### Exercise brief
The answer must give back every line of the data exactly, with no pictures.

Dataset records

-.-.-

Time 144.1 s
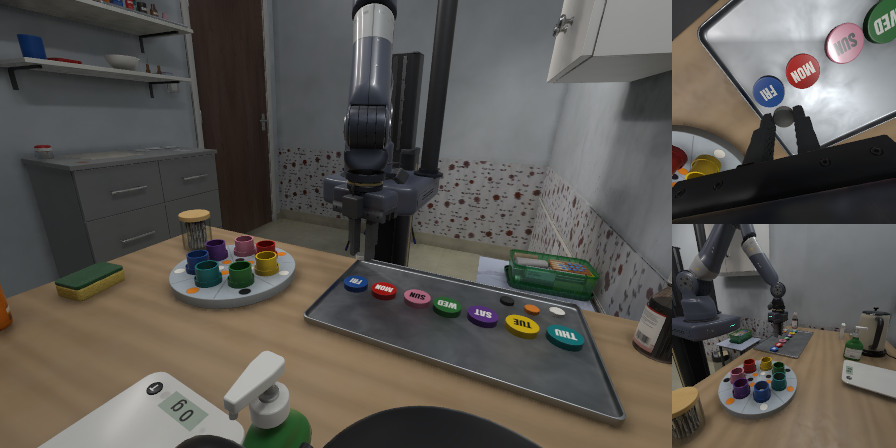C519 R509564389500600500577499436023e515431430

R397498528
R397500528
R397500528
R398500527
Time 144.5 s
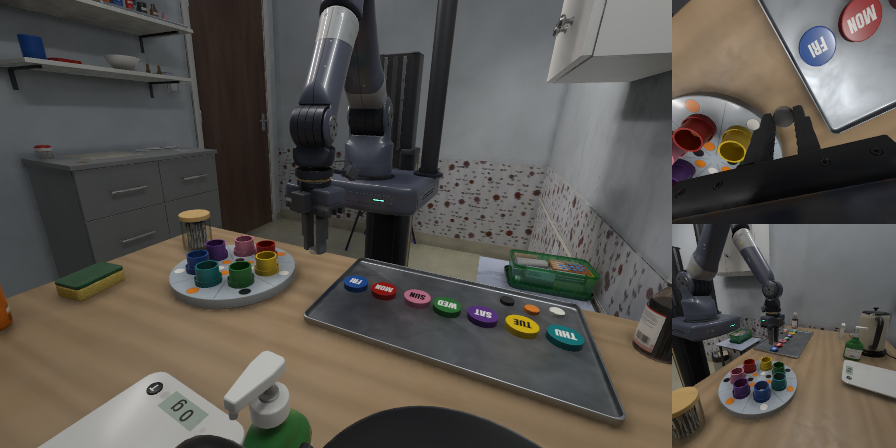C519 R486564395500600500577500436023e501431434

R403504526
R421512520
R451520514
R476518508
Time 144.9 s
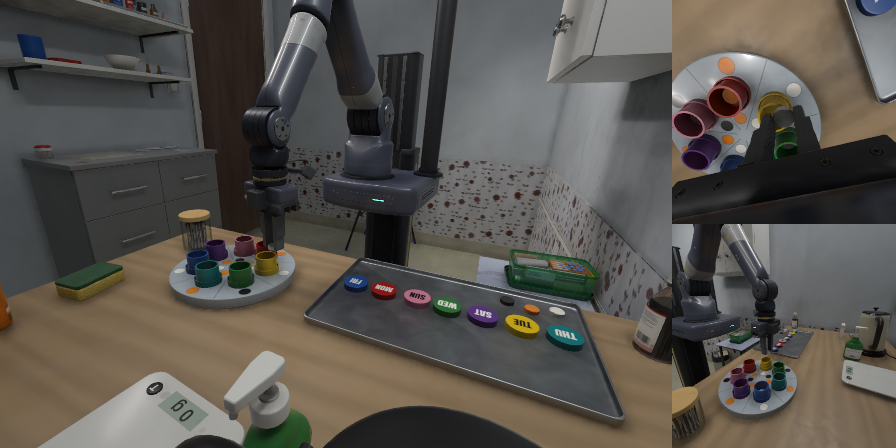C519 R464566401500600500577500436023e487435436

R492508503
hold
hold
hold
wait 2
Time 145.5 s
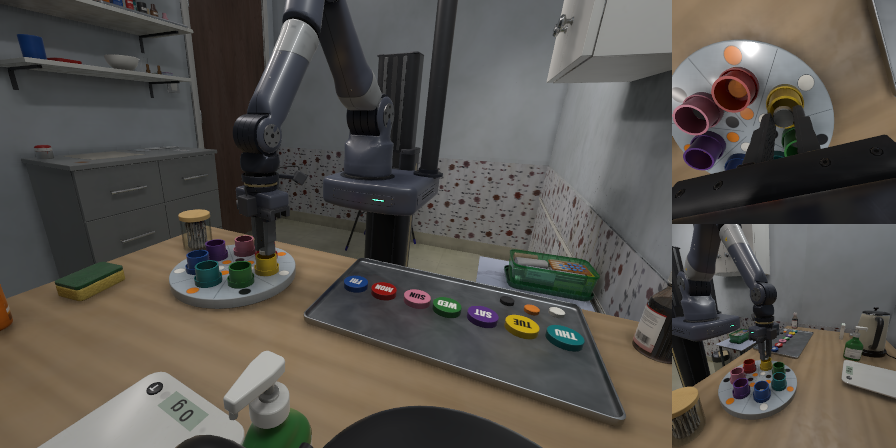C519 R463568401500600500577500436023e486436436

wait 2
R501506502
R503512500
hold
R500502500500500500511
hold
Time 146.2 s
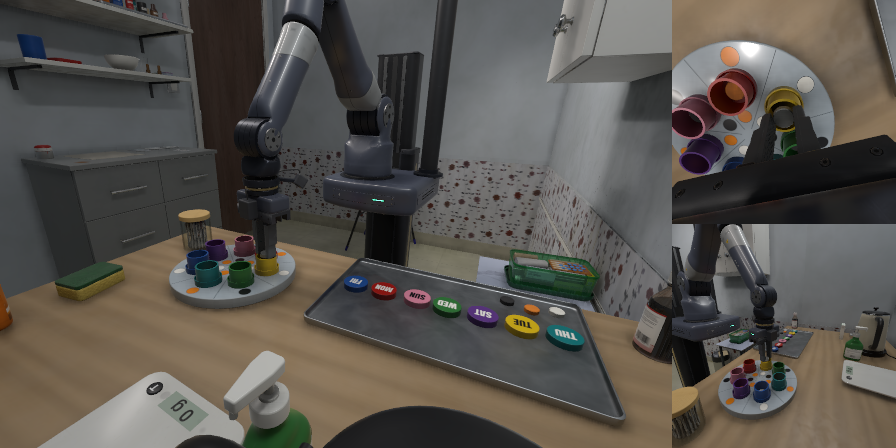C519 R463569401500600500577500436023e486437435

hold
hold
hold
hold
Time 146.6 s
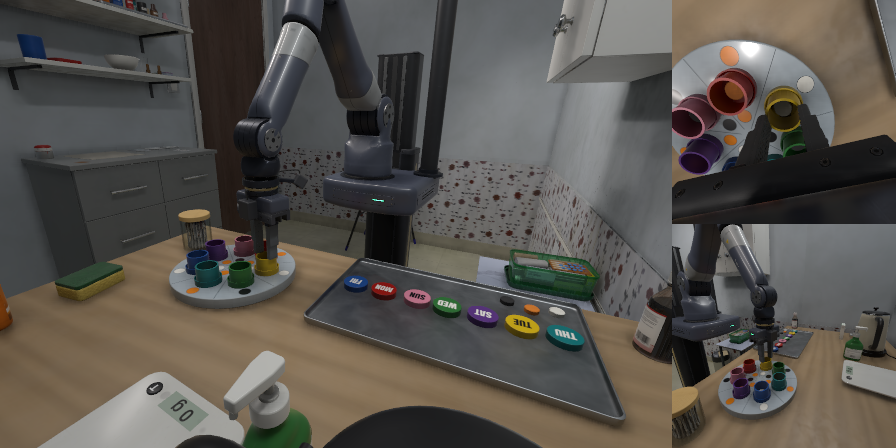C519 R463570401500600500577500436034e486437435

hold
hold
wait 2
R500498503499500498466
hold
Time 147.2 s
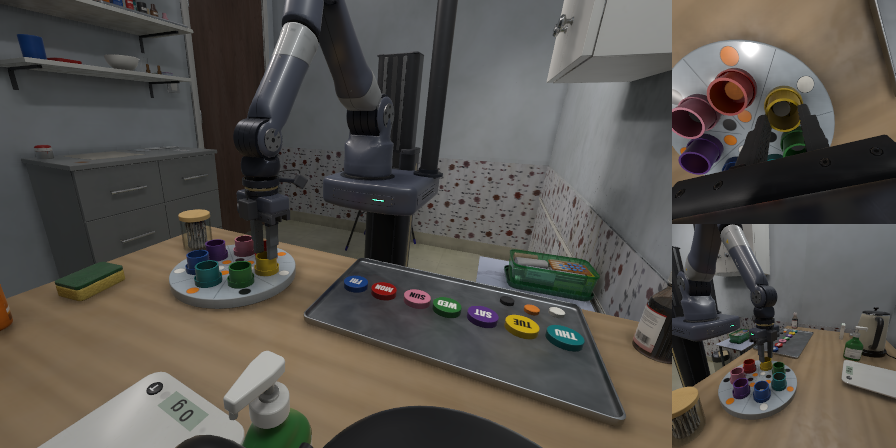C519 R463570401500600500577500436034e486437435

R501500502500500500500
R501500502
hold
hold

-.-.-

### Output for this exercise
Time 144.1 s
C519 R509564389500600500577499436023e515431430

R397498528
R397500528
R397500528
R398500527
Time 144.5 s
C519 R486564395500600500577500436023e501431434

R403504526
R421512520
R451520514
R476518508
Time 144.9 s
C519 R464566401500600500577500436023e487435436

R492508503
hold
hold
hold
wait 2
Time 145.5 s
C519 R463568401500600500577500436023e486436436

wait 2
R501506502
R503512500
hold
R500502500500500500511
hold
Time 146.2 s
C519 R463569401500600500577500436023e486437435

hold
hold
hold
hold
Time 146.6 s
C519 R463570401500600500577500436034e486437435

hold
hold
wait 2
R500498503499500498466
hold
Time 147.2 s
C519 R463570401500600500577500436034e486437435

R501500502500500500500
R501500502
hold
hold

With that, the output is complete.